Des années 90 à aujourd'hui, une intelligence critiquée

Popularisé par Daniel Goleman dans les années 90, l'intelligence émotionnelle s'est introduite dans le monde de l'entreprise comme incontournable. Si on en résume la teneur, il s'agit de tenir compte des émotions comme étant une intelligence en soi, un mode de d'appréhension du monde autre que l'intelligence rationnelle. 

Mais, comme le souligne cet article de Slate,  ( intitulé " le côté obscur de l'intelligence émotionnelle", le rationnel est revenu à la charge : on a clairement montré depuis que l'intelligence émotionnelle, gérée rationnellement, devient un redoutable instrument au service de la manipulation commerciale d'abord, psychologique ensuite. Les GAFA et les techniques de ventes, notre smartphone, nos émoticons, jouent sur l'intelligence émotionnelle. 

Voici donc le passage clé de l'article de Slate :
Un «usage stratégique de l’intelligence émotionnelle dans les organisations» peut ainsi en faire une arme redoutable au service de comportements mal intentionnés. D’une part, maîtriser ses émotions permet de masquer ses véritables intentions, et savoir reconnaître les émotions des autres peut aider à les manipuler dans un sens contraire à leurs intérêts.

L'utopie de l'Intelligence émotionnelle : l'émotion est-elle intelligente?

L'anthropologie de l'Intelligence émotionnelle est, comme son auteur, fortement bouddhiste, avec une couche scientifique de neuroscience. Ce sont des recherches passionnantes, mais encore expérimentales, non prouvées, et à la saveur utopiste : l'intelligence émotionnelle permettrait de contrôler les émotions au point de ne plus souffrir de ces mêmes émotions. Daniel Goleman, dans son livre d'entretiens avec le Delaï Lama, montre une anthropologie bouddhiste et scientiste à la fois, ainsi qu'une confiance dans le fait que sa science des émotions serait un progrès scientifique. Pour un chrétien, l'Intelligence émotionnelle comporte une dimension éthique que Goleman n'a pas abordée : l'intelligence rationnelle, se servant de l'intelligence émotionnelle, devra choisir entre le bien ou le mal, tandis que pour Goleman, le but est le contrôle de l'émotion. Ce qui différencie l'anthropologie chrétienne ici de l'anthropologie bouddhiste, dans le respect bien évidemment de la sagesse d'autrui, mais aussi dans une nécessaire connaissance mutuelle des différences, c'est la notion de contrôle

L'article suivant, l'intelligence émotionnelle, une compétence utile mais dangereuse, montre plus encore cet aspect de contrôle. ( source Gralon. net)
L'iE ( à ne pas confondre avec l'IA, quoique...), est devenue le terrain de préparation au contrôle par la méditation de pleine conscience. Sur ce sujet, voir notre article " faites le plein, (pas le vide)!".
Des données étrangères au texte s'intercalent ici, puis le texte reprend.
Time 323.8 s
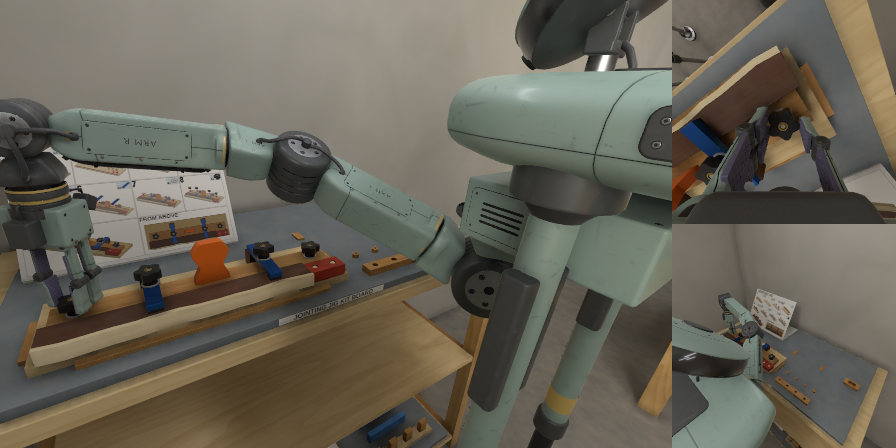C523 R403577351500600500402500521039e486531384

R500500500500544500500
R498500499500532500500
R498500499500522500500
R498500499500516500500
Le contrôle émotionnel par la méditation de pleine conscience est-il fiable?

L'utilisation de l'intelligence émotionnelle dans une perspective thérapeutique a conduit à de cuisants échecs : les malades, sensés gérer leurs émotions, notamment des délinquants sexuels, récidivaient. Cela ne veut pas dire qu'il n'y a pas eu de succès thérapeutiques aussi, mais l'utopie du contrôle peut mener à des désastres. L'empathie, dont Goleman s'est fait le chantre, n'est pas la compassion. L'empathie est pure émotion, elle peut transformer les personnes en "éponges" émotionnelles. Elle peut se retourner au gré de l'émotion la plus marquante, comme on le voit dans les mouvements de foule, empathiques, mais irrationnelles. La tyrannie des médias ( comme le montre le livre clé d'Ignacio Ramonet, La tyrannie de la communication ) est faite de manipulation de l'empathie. La compassion est une empathie raisonnée, non manipulable.
L'émotion, quand elle nous tient, ne peut être " contrôlée" que par la raison, et qui plus est, par la raison éthique. 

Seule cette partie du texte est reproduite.